In 2006, Jutfelt graduated with a PhD from the University of Gothenburg, Sweden, with the thesis titled "The intestinal epithelium of salmonids: transepithelial transport, barrier function and bacterial interactions." After finishing his PhD, he was a postdoc at the University of Gothenburg in collaboration with the Norwegian Institute of Marine Research in Bergen, Norway. During his PhD and postdoc, his research topic was animal physiology, and specifically on epithelial physiology in fish. In 2010–2014 he was employed as an assistant professor at the University of Gothenburg, and in 2015 he was employed as an associate professor at the Department of Biology, NTNU, where he was promoted to full professor in 2021.

Jutfelt was a member of the NTNU Outstanding Academic Fellows Programme during 2017–2021. The participants of this group are scientists who are internationally recognized in their field. In 2022, he was elected as a member of The Royal Norwegian Society of Sciences and Letters.

More recently, his research topic focuses on climate change physiology, investigating how both ocean acidification and temperature affect fish. The research on ocean acidification was highly publicised following papers published in the scientific journals Nature and PLOS Biology. The articles «Ocean acidification does not impair the behaviour of coral reef fishes» (2020) and «Meta-analysis reveals an extreme "decline effect" in the impacts of ocean acidification on fish behavior» (2022) are both highly cited. Earlier studies had suggested that coral reef fishes were threatened by ocean acidification, causing severe behavioural abnormalities. In contrast, the results of the two studies from Jutfelt's group revealed that ocean acidification doesn't dramatically affect the behaviour of coral reef fish as previously though. However, both coral reefs and the associated diversity of marine organisms that inhabit them are threatened by rising levels.

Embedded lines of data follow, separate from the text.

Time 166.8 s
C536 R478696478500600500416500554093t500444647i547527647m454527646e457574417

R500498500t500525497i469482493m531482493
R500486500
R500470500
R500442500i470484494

This research also led to the discovery of data fabrication and scientific misconduct in this field. Jutfelt and colleagues have been active in detecting and countering data fabrication and scientific misconduct in other related topics as well, which has led to the retractions of numerous articles, including those published in the prestigious journal Science.

Currently, the Jutfelt Fish Ecophysiology Lab investigates how evolution can lead to physiological adaptation to the temperature environment where the fish live. Their research regarding the ability of fish to evolve in response to freshwater warming has been integral in understanding animal responses to climate change. This research received an ERC Consolidator Grant from the European Research Council for the years 2021–2026 (2 million Euro). In 2020, the group published the results of a large artificial selection experiment in Proceedings of the National Academy of Sciences of the United States of America (PNAS), showing that evolution of tolerance to warming can occur in fish. The rate of evolution, however, was suggested to be too slow for evolutionary rescue to protect fish from the impacts of climate change. More recently, the group's publication in Nature Climate Change showed that evolution of warming tolerance does not lead to trade-offs with numerous life history traits but, surprisingly, improves cold tolerance in zebrafish.